Vigilant trolls on blogs like UrbanGC grease the skids for development by framing local obstructionists–a.k.a. “preservationists”–[laughs] as NIMBY losers standing in the way of Gopher City’s rise to global greatness. Whose backyards should we build in? Ours? [laughs and slaps knee]. If mocking and name-calling don’t work, the trolls can always sort of agree with the obstructionists and spin wonderful greenwashing counterarguments to confuse them.
So-called “historic” Gopher City neighborhoods need to stop crying over their old dumps and stand aside for the next architectural wave. In the future people will laud the eight-story bro-plexes and office blocks built out of waxed paper and wasps’ nests – organic! sustainable! – as avant garde. As we all know, people always resist change, especially in the arts. In fifty years, those cranks will just love these innovative bro-miciles. We are at the forefront of a movement to warehouse insouciant youth. The only cost will be to the community. Those in government and business will profit, as they should.
PHILIP SPACE: Let me indulge in a little bragging about Gopher City’s newest development, a mixed-use behemoth designed by yours truly. We didn’t bother with changing the zoning; we got variances, lots of them. Zoning codes which stipulate building height and allocated parking are clearly for hoi polloi, whom we don’t want in Gopher City anyway.

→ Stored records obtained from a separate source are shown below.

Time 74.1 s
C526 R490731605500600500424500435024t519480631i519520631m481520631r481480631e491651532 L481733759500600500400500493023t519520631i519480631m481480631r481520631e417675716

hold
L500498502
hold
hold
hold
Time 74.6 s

With the cooperation of the City, we built the seven-story GerbilCage Lofts. In addition to 90 bro-pads, the Lofts boast a rooftop restaurant, Whore d’Oeuvres, and a ground floor pastry shop, Cheap Tarts. It’s the perfect development to anchor high density in the surrounding neighborhoods. Of course, those in the surrounding neighborhoods cried foul, but so what? Typical NIMBYs, thinking only about themselves and their neighborhood’s livability [shakes head]. Perennial faultfinders in affected neighborhoods like Gopher City’s Triangle never seem to like our big development proposals. Not cooperating? Maybe it’s time for some traffic problems in the Triangle. Oh, wait, they already have those. Haha!
JANUS BABBITT [high-fives Space]: Phil, you are a hoot! Let me conclude by summing up the blueprint for building cowtown Gopher City into a thriving global metropolis: To be competitive, contemporary cities need to be designed to bring in money for the developers and government. Density is synonymous with urban prosperity. If you’re not a person of means, there’s no room for you in the dense new Gopher City being built for the affluent and Neo-Urban Suburbanites.

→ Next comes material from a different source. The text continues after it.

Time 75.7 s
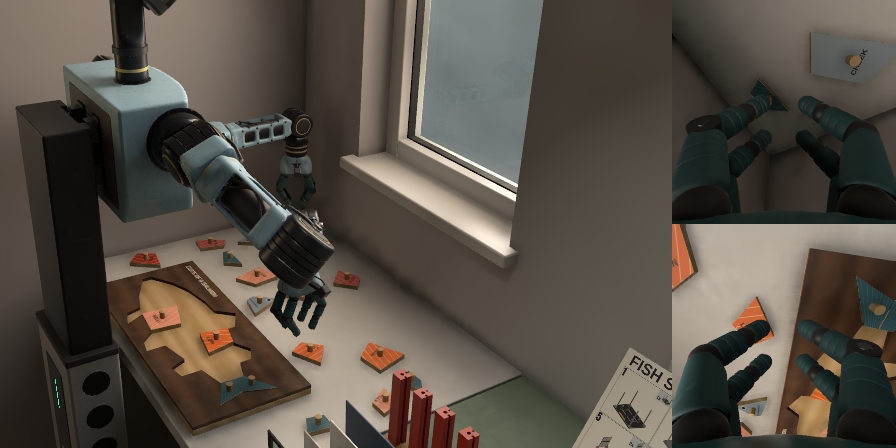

The Gopher City of the Future will bulldoze the Gopher City of the Past. Who even needs that? All cities should be the same city, indivisible, with the same corporate chains and luxury boutiques for all who can afford them. The collusion of government and business is the wave of the future–and, I might add–[chuckles] the past.
HEEP: [clapping] Hear, hear!
[Applause. Space claps Babbitt on the back, and they bow to the audience.]